John switched on his torch, for after the uproar caused by the capture of Cousin Jim he could scarcely hope to take the other wanderer by surprise, and flashed it around from tree to tree. He could still hear his friend remonstrating with his captive, who was more peaceful now, though an occasional objurgation broke through the even tenor of Rampson's voice. Even while all his senses were on the alert for sign or sound of the walker in the shrubbery, John's mind was puzzling over Mr. Clino and his part in this night's work. Was he an accomplice of that other who a few moments ago had shown the light of a torch among the rhododendron bushes? And if so, what in heaven's name were they doing? Then a more plausible explanation struck John, and he almost laughed aloud. Possibly Cousin Jim, like themselves, had become aware of movements in the house and garden and had bravely ventured forth with a gun to defend his cousin's home; and had taken John and Rampson for burglars. But this hardly explained his terror at the sight of Rampson nor the maledictions which he was even now calling down on that peaceable person's head.

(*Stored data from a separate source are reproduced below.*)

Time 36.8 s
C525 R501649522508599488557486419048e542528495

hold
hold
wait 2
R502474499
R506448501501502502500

John gave the problem up, and the next moment the light of his torch fell on something which put Mr. Clino and his aberrations entirely out of his head. A piece of pale drapery billowing in the soft, light breeze from the other side of the cedar trunk where he himself had lately taken cover. He approached cautiously over the close-cut grass, and stopped, waiting for a movement from whomever stood there hidden from him by the stout bole. The light of his torch fell on the glitter of sequins and beads: the long sash of a woman's evening gown. And still there was no movement, except that the piece of silk still fluttered limply, caught around the rough bark of the great tree.

Suddenly John became afraid. Had some second dreadful tragedy taken place in this dark graden? In a moment he moved round the tree, holding his torch at the level of his eyes, and though he experienced a shock of surprise, he did not see what he had dreaded.

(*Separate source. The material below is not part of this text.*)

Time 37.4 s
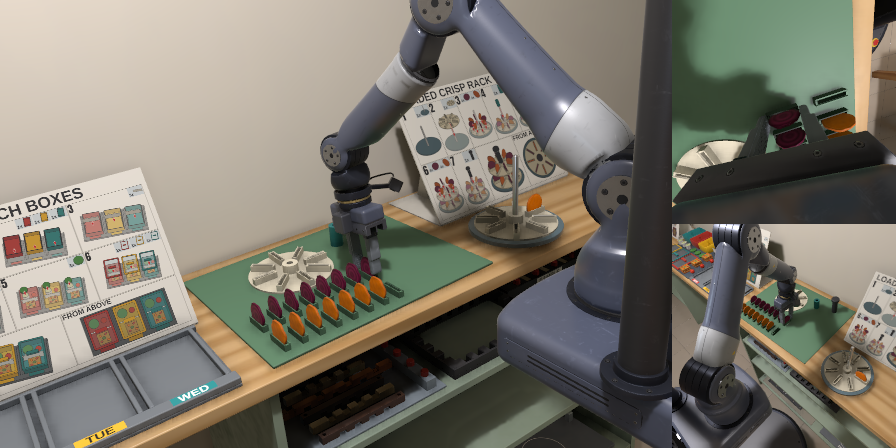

Blodwen Price was standing with her back against the tree, her head leaning supported on the rough bark. Her hands hung limply at her sides and her eyes were open, looking straight into John's with a queer pensive stare. She was fully dressed in evening clothes, hatless and cloakless, and her hair, caught on the scarred surface of the trunk, strayed out in filaments like spiders' webs.

“Blodwen.”

She said remotely :“Oh, it's you, John,” and took his arm, swayed and leant heavily on him as though tired out or faint. But something wary and calculating in her bright eyes belied her action.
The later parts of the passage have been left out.